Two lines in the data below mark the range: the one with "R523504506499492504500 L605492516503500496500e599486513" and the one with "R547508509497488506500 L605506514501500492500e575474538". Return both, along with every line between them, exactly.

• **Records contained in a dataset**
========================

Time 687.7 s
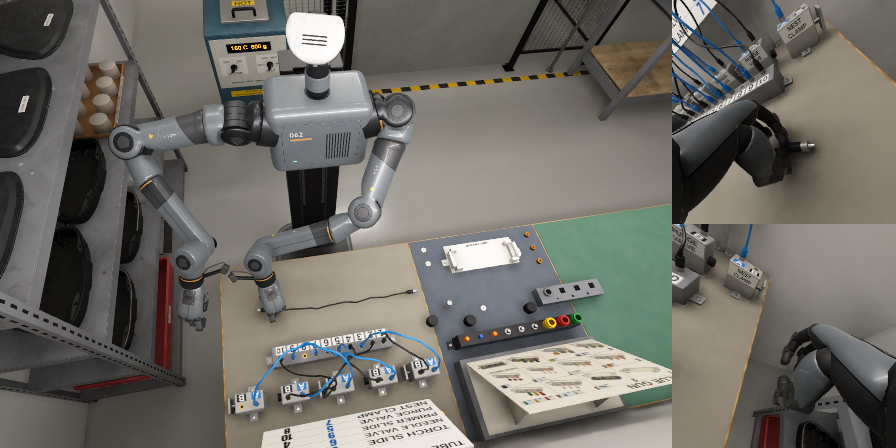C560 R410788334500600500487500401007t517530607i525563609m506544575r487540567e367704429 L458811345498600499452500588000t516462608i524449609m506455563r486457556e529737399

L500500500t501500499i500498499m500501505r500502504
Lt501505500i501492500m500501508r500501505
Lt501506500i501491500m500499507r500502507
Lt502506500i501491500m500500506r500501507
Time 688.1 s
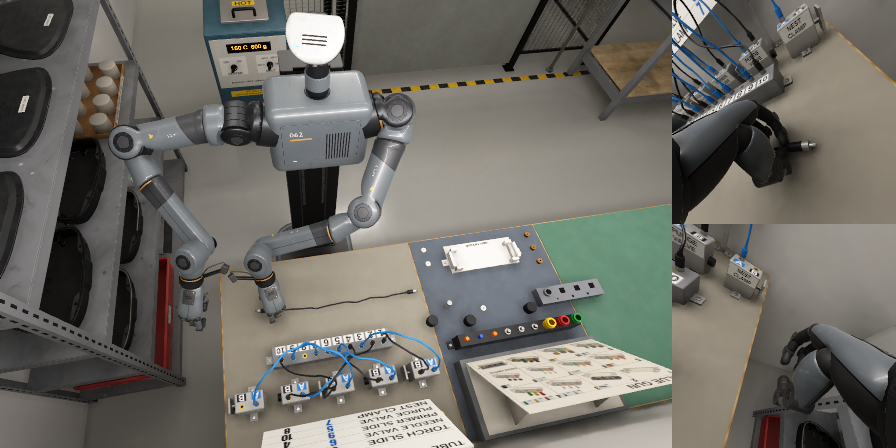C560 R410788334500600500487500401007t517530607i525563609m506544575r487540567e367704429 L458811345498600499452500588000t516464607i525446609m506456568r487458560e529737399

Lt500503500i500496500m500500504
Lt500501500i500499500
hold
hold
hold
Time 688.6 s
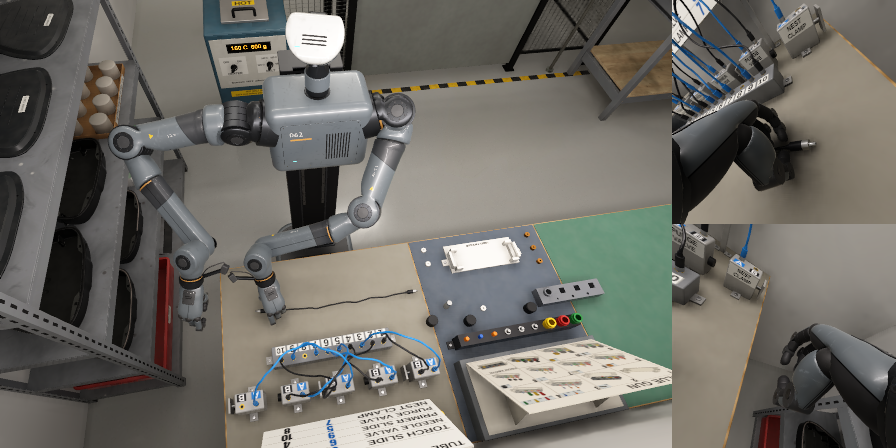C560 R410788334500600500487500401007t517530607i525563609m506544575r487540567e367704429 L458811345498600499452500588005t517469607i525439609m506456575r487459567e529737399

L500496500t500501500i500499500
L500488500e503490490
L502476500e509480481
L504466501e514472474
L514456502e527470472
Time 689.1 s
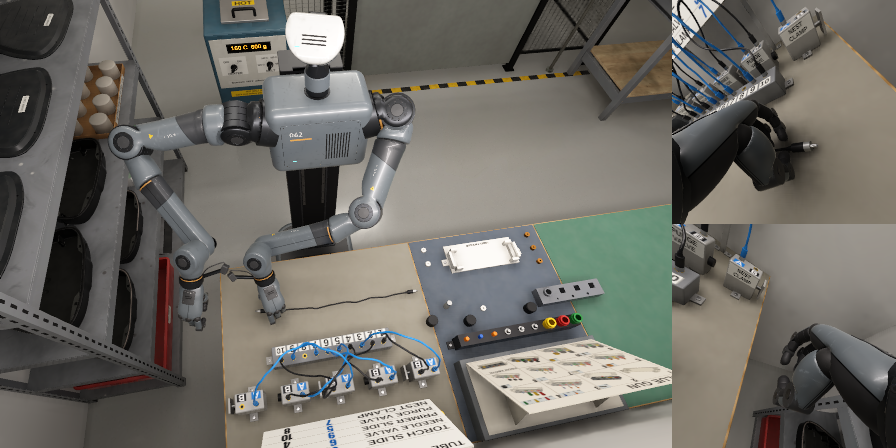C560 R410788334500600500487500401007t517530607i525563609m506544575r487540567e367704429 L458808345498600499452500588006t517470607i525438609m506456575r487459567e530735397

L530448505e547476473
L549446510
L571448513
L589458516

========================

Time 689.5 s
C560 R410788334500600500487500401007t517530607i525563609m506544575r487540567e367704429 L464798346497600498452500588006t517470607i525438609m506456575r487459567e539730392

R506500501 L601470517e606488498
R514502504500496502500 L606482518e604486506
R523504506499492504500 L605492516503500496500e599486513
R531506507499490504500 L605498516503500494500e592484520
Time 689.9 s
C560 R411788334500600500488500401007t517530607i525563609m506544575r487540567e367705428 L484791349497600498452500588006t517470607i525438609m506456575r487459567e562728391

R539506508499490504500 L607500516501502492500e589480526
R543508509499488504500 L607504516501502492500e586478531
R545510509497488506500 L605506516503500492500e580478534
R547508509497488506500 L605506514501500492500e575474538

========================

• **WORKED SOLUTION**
R523504506499492504500 L605492516503500496500e599486513
R531506507499490504500 L605498516503500494500e592484520
Time 689.9 s
C560 R411788334500600500488500401007t517530607i525563609m506544575r487540567e367705428 L484791349497600498452500588006t517470607i525438609m506456575r487459567e562728391

R539506508499490504500 L607500516501502492500e589480526
R543508509499488504500 L607504516501502492500e586478531
R545510509497488506500 L605506516503500492500e580478534
R547508509497488506500 L605506514501500492500e575474538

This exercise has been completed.